If you’re new to all this, start here:

# 1. System monitoring
docker run -d --name pulsecheck -p 8080:8080 \
  ghcr.io/irfancode/pulsecheck:latest

# 2. Database (if you need one)
docker run -d --name datacore \
  -e POSTGRES_PASSWORD=changeme \
  -v datacore-data:/var/lib/postgresql/data \
  -p 5432:5432 \
  ghcr.io/irfancode/datacore:latest

# 3. Cache (if you need one)
docker run -d --name cachebox \
  -v cachebox-data:/data \
  -p 6379:6379 -p 8081:8080 \
  ghcr.io/irfancode/cachebox:latest

Dashboards:

  • http://localhost:8080 — System health
  • http://localhost:8081 — Redis management

Troubleshooting

“Port already in use”

Something else is using that port. Either stop the other service or use a different port:

docker run -d --name pulsecheck -p 9090:8080 ...

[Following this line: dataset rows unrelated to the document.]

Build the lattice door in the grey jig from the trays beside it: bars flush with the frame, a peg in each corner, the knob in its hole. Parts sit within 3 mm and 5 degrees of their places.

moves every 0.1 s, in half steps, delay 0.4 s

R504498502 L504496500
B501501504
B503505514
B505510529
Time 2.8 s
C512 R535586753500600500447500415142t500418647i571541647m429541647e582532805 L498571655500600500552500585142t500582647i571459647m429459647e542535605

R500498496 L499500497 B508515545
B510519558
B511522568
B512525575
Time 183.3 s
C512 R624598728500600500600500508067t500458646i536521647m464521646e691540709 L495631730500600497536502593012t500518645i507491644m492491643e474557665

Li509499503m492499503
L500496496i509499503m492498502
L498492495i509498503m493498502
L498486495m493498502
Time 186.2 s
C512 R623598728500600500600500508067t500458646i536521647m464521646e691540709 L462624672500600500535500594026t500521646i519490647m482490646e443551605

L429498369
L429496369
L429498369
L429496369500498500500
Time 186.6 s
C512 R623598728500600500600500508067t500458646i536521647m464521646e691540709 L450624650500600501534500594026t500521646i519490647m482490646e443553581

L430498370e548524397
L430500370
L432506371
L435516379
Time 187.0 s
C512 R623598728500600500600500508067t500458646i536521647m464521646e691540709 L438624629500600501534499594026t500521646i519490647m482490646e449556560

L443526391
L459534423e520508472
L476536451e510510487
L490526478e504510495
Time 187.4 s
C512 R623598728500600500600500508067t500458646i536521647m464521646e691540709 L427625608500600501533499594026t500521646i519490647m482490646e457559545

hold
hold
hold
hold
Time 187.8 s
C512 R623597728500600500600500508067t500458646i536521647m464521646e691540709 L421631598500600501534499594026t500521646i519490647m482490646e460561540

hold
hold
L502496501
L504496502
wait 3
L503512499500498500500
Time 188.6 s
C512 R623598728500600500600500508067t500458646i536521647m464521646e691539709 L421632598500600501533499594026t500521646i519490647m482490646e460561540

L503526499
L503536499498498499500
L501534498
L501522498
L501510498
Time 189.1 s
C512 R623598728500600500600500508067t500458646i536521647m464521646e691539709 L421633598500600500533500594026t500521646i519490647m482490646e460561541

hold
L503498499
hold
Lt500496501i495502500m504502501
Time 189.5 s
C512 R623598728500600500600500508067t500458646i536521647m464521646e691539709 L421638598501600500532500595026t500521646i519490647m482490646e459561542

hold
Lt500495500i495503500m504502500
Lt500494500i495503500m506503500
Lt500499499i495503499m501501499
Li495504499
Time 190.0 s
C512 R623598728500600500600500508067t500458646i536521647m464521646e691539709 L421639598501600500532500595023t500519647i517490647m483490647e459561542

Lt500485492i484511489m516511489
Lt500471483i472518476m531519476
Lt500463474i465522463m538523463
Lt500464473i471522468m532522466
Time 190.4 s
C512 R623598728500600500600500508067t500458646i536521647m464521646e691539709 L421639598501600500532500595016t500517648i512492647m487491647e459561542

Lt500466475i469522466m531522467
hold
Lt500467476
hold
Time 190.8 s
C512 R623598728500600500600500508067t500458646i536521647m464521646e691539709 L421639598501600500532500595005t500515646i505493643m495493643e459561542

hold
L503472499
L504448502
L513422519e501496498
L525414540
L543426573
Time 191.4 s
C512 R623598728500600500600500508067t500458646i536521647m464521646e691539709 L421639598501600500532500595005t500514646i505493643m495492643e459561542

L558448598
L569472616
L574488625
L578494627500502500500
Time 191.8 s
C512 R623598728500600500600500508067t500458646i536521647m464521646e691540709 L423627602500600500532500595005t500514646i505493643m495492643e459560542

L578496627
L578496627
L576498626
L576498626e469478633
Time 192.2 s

Then access at http://localhost:9090

“Container won’t start”

Check the logs:

docker logs pulsecheck

“How do I update?”

docker stop pulsecheck
docker rm pulsecheck
docker pull ghcr.io/irfancode/pulsecheck:latest
docker run -d --name pulsecheck -p 8080:8080 ghcr.io/irfancode/pulsecheck:latest

“How do I see what’s using disk space?”

docker system df

That’s It

You now know enough Docker to run production infrastructure. The Docker Toolkit is designed so that every tool works with the exact patterns described above.

No Kubernetes. No Helm. No operators. Just docker run.